Spicier on the palate, with cinnamon and paprika, more dried fruits, dark honey and black liquorice. Cherry (well, Black Forest Cake if you factor in the sweetness and baking spices) is wrapped in musty leather armchair. But it's a little too sherried to my liking, and still a little sulphurous. Water lightens up the palate a little, but this malt doesn't really need water (surprising given the high ABV.)

The finish is too chalky and fuzzy, though it gives notes of tanned leather and warm spices. Despite some richness and depth, for me this is quite disappointing as I really enjoyed their first Nadurra edition (and I generally like Glenlivet, especially independent bottlings that are cask-strength), but this time around I find it lacking in subtlety and finesse - but maybe I shouldn't be looking for that in a cask-strength first-fill Oloroso! BUT then again - compare this to Aberlour a'Bunadh Batch 47, which is also an NAS Speysider, non-chill filtered, matured in first-fill Oloroso, and bottled cask-strength at 60.7% (exactly as this Glenlivet is); there you will find that subtlety and finesse missing here. Being so close in makeup, it's fascinating to taste these two side-by-side, comparing and contrasting their qualities. Aberlour wins, by the way, but you be the judge.

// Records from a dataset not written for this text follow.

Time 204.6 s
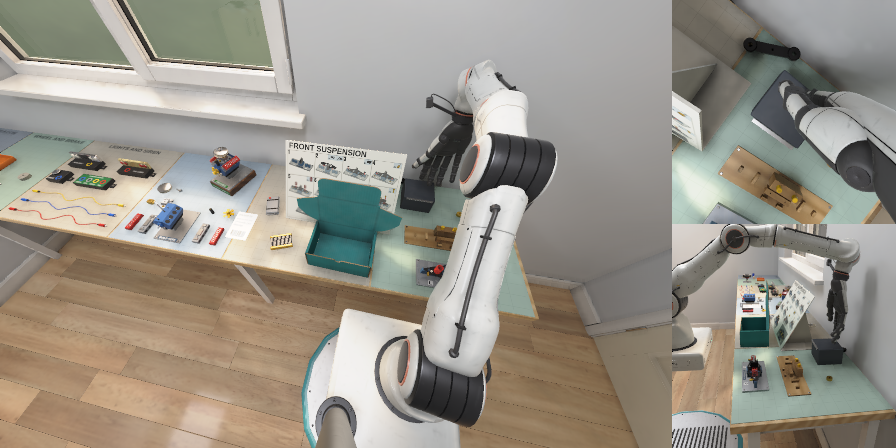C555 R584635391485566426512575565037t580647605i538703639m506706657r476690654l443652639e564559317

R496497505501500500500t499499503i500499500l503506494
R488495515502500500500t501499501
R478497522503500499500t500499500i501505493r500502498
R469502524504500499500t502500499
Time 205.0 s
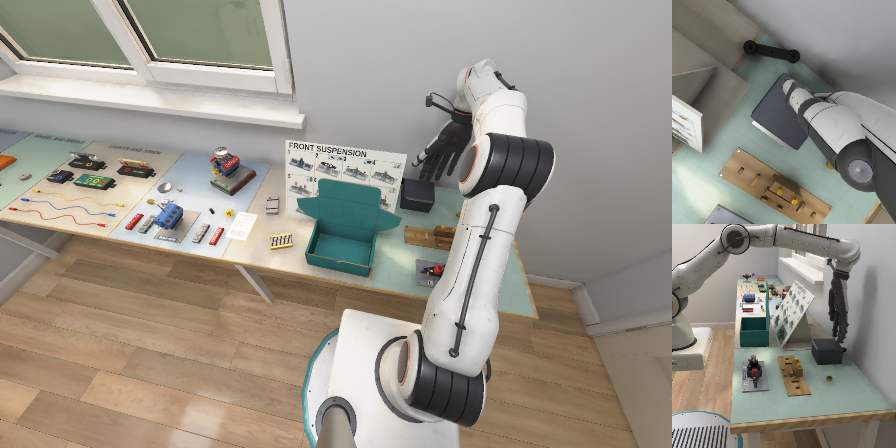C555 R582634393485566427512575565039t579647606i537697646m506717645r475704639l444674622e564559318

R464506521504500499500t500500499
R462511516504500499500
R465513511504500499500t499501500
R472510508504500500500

It has been open for a few months - but I recall when I first opened it, it was pretty similar. I don't know if specifically sulphurous notes in whisky subside with oxidation or not.

I don't think my nose for sulphurous notes is hugely sensitive, but it's there and it's not a quality I like. To give an example: Jim Murray hates sulphur, and the vast majority of his poor review of the Glenmorangie Pride 1981 complained about too much sulphur. I had the opportunity to taste this at WhiskyFest NY, and while I didn't find the sulphur as overwhelming as he did, it was there (particularly on the finish). I didn't dislike it as much as he did but I wasn't crazy about it (especially for that price!) I don't recall detecting that note on the 'Farclas 15 (which I love). Though definitely on the Macallan Gold, Macallan Whisky Makers Edition and on a couple of Mortlachs.

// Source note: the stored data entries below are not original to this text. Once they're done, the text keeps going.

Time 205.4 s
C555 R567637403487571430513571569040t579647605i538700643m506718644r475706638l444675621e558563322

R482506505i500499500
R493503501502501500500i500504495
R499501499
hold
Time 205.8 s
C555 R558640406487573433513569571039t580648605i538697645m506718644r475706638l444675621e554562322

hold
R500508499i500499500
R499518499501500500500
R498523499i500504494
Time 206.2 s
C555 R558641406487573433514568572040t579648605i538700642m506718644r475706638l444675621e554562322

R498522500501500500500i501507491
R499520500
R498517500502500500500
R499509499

Mine has been open for almost two months, and I've tried small drams regularly to see if it improves. So far it tastes the same as when opened, which is not a good sign. The sulfur is not that strong, but overall it tastes a bit "off". Musty, somewhat young, and fairly bland. I got a bottle of the 16 Nadurra at the same time and would advise buying up those instead before they are gone, if you like that version. A much better whisky at a lower cost. GF101, Macallan CS and A'bunadh are all much better and actually taste older, which makes me wonder how old the whisky actually is! I guess the high ABV gives a clue that it's no more than 10 YO. Scary thing is the new bourbon Nadurra's over 63% ABV! So is it 8 YO??!??! Putting this one on the back of the shelf and hoping time/air helps.